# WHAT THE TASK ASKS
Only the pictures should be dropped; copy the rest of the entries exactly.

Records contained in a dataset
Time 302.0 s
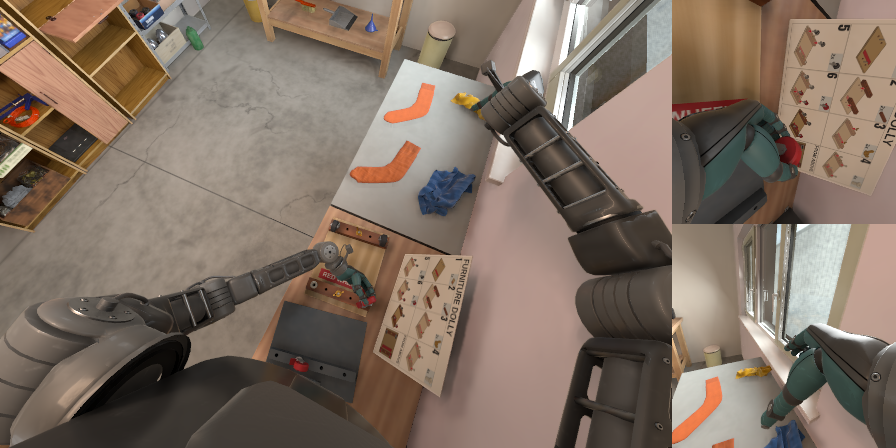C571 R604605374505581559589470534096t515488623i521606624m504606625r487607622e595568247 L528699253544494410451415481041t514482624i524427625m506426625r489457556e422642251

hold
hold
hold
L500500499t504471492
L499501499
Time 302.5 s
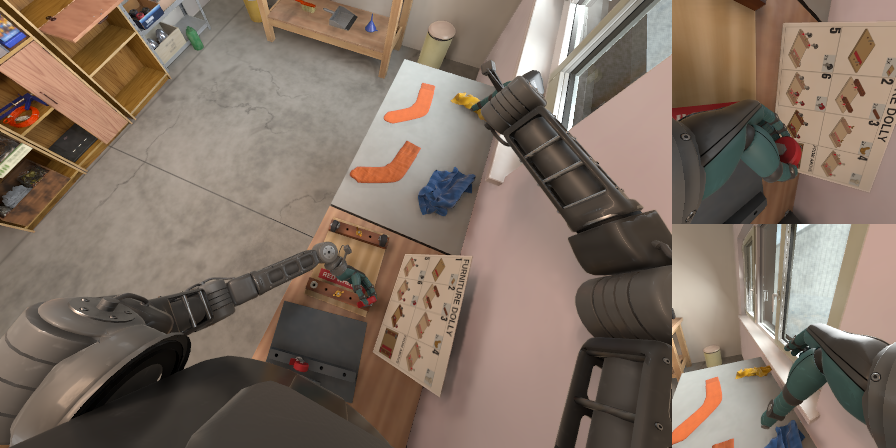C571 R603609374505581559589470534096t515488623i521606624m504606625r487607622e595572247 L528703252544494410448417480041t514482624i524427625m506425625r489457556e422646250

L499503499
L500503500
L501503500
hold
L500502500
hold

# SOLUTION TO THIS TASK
Time 302.0 s
C571 R604605374505581559589470534096t515488623i521606624m504606625r487607622e595568247 L528699253544494410451415481041t514482624i524427625m506426625r489457556e422642251

hold
hold
hold
L500500499t504471492
L499501499
Time 302.5 s
C571 R603609374505581559589470534096t515488623i521606624m504606625r487607622e595572247 L528703252544494410448417480041t514482624i524427625m506425625r489457556e422646250

L499503499
L500503500
L501503500
hold
L500502500
hold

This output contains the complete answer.